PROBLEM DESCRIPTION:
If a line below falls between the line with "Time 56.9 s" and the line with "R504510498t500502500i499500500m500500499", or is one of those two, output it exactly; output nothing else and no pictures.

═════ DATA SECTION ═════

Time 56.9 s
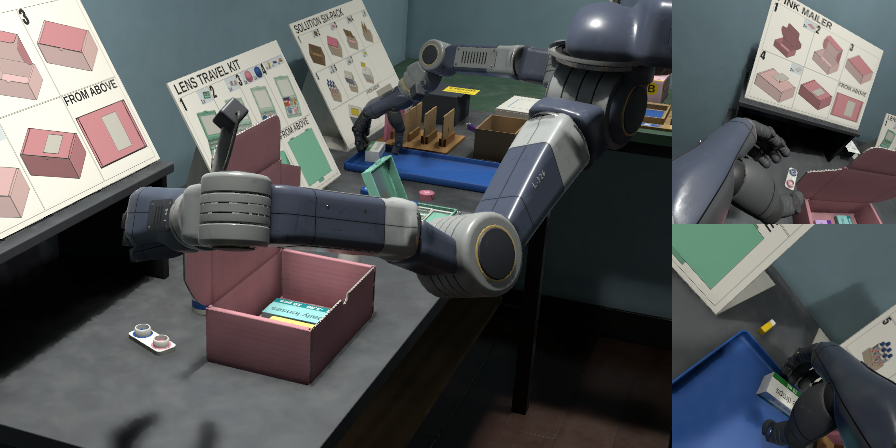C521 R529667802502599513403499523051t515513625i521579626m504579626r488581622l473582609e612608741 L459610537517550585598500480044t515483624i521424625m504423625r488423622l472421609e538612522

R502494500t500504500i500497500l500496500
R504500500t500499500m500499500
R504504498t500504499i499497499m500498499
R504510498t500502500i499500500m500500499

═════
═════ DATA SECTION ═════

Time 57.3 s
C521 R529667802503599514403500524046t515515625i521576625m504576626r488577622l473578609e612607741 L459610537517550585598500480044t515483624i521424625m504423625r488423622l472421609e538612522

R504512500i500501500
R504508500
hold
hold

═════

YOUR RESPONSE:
Time 56.9 s
C521 R529667802502599513403499523051t515513625i521579626m504579626r488581622l473582609e612608741 L459610537517550585598500480044t515483624i521424625m504423625r488423622l472421609e538612522

R502494500t500504500i500497500l500496500
R504500500t500499500m500499500
R504504498t500504499i499497499m500498499
R504510498t500502500i499500500m500500499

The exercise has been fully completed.